You can also check out our service as a Debt Consolidation attorney.
Tips to Negotiate a Debt Settlement in Florida
Negotiating a debt settlement on your own can be intimidating. This is particularly true if you have not negotiated a settlement before. Have a look at the tips below when negotiating a debt settlement –
Determine if a Debt Settlement is Right for You
Creditors and debt collection companies may already be reluctant to work with you if you have owed them debt for an extended period of time. Once you enter into a debt settlement agreement with them, they may not be willing to give you another chance if you miss one or more payments in the future.
Calculate how much you owe, and the amount of time it would take to pay it off, with and without a debt settlement in place. If you owe too much, or it will take far too long to pay it off, you may need to consider other options, such as bankruptcy.
Determine How Much You Can Repay
If debt settlement is right for you, the next step is to determine how much you can repay. Keep in mind that the amount you repay overall should be more than 50 percent of what you owe. Making a lump-sum upfront payment can also show the creditor that you are willing to work hard to make payments and restore some good faith between you. If you make a lump-sum payment, it should equal 30 percent of the outstanding balance.
Know Your Rights
Hopefully, your creditors and debt collection companies will negotiate in good faith, but that is not always the case. To ensure they do, it is important to understand your rights under the federal Fair Debt Collection Practices Act and the Florida Consumer Collection Practices Act. Knowing your rights under these two sets of laws can give you more leverage when negotiating.
Start Low
There is little chance that creditors will accept your first debt settlement offer. As such, start with a figure below what you are actually willing to pay. This gives you some room to go higher when the creditor counteroffers or when it is time to make another offer that is higher than your first.
Conclusion
At Garcia Hernandez, P.A., our Florida Debt Settlement Lawyers can negotiate favorable terms on your behalf and draft an agreement that ensures the settlement is legally binding and will not cause any disputes in the future.
If you are not sure whether debt settlement is a good option for you, reach out to Garcia Hernandez, P.A. Our team of attorneys will help you make an informed decision and carry out your debt settlement procedure.
Frequently Asked Questions
Question 1. What is a Settlement Agreement in Florida?
Answer.
- All interested parties in a settlement agreement must agree to the terms.

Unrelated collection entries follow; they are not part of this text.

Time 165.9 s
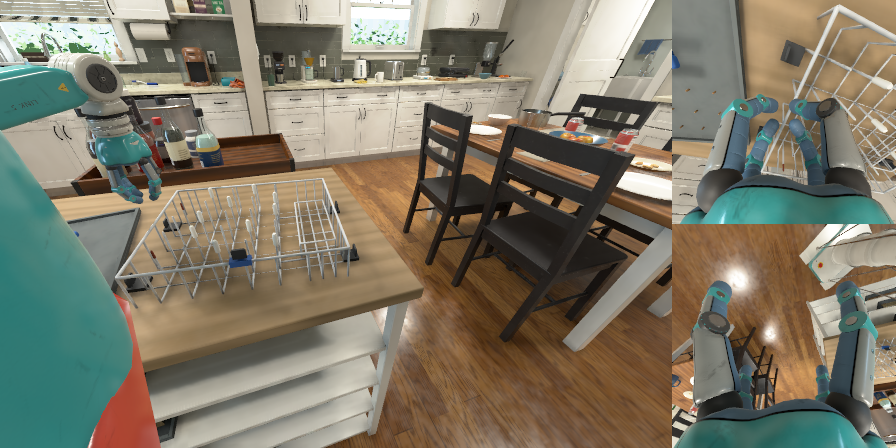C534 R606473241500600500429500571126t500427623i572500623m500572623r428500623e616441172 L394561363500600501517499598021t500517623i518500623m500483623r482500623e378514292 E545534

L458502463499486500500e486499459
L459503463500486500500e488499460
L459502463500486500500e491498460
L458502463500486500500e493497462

- The agreement must be made in writing.
- The terms of the agreement cannot violate its material purpose.
- All parties must have the legal capacity to contract.
Question 2. What is the success rate of debt settlement?

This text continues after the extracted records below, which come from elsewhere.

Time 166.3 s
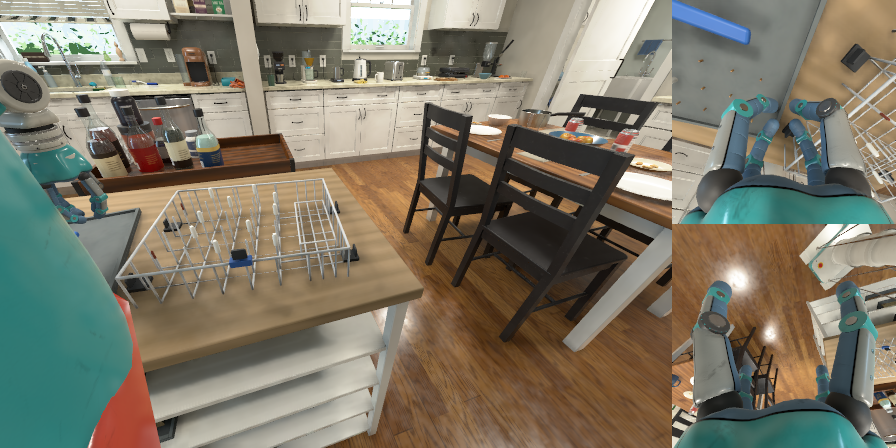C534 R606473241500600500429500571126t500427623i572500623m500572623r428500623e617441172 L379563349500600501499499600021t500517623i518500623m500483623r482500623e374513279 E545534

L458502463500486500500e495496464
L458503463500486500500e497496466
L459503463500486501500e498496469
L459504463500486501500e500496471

Answer. Completion rates vary between companies depending on a number of factors, including client qualification requirements, the quality of client services, and the ability to meet client expectations regarding the final settlement of their debts. Completion rates range from 35% to 60%, with the average around 45% to 50%.
Question 3. What is the lowest amount a debt collector will sue for?

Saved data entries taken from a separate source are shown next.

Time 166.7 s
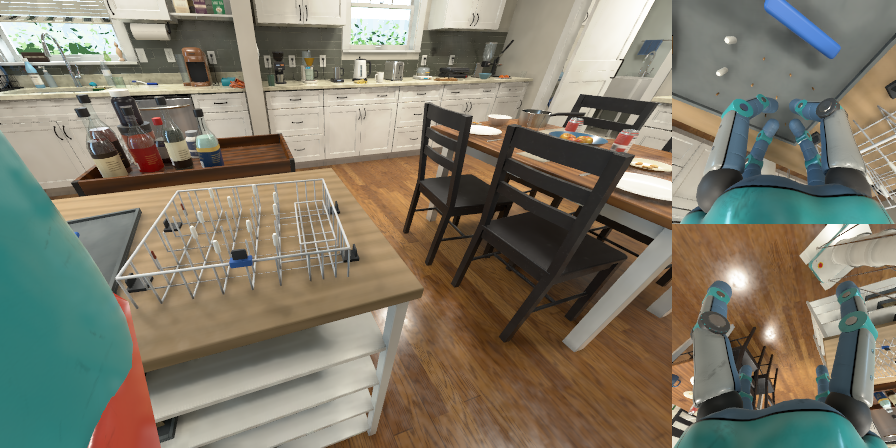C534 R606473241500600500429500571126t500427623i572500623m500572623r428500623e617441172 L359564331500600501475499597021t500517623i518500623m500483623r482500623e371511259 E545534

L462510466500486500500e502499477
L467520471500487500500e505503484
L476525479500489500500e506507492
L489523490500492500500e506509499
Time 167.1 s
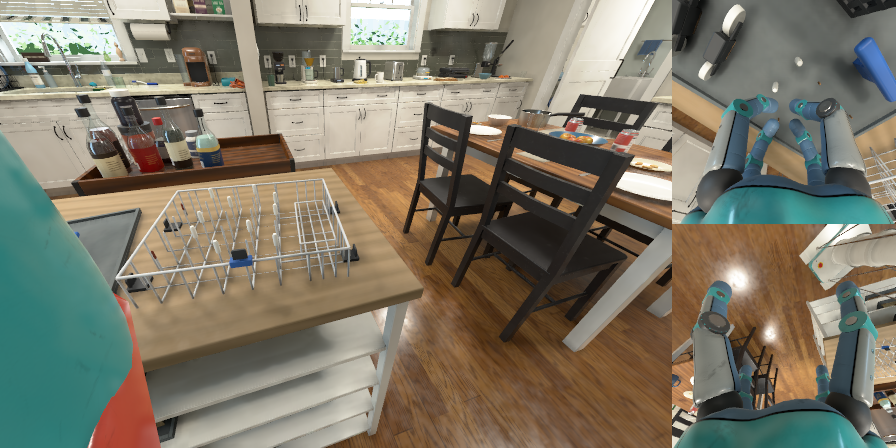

Answer. Debt collectors can sue you for any amount of credit card debt, even $1,000 or less. Because it’s a high-volume business, they file lawsuits by the thousands—hoping you won’t fight back. If you ignore the lawsuit, a default judgment can cost you far more than the original debt.
Question 4. What Is the Difference between Debt Consolidation and Debt Settlement?
Answer. Debt consolidation combines multiple debt accounts into a single account with a single interest rate and a single monthly payment. Instead of paying bills separately, you make a single payment to a financial institution or debt management company. The payment should have a lower interest rate than the combined individual payments you were previously paying.
With debt settlement, your creditor agrees to accept less than what’s owed, but you may not get the payment for a while as you put money into an escrow account until enough is accumulated to pay the agreed-upon sum.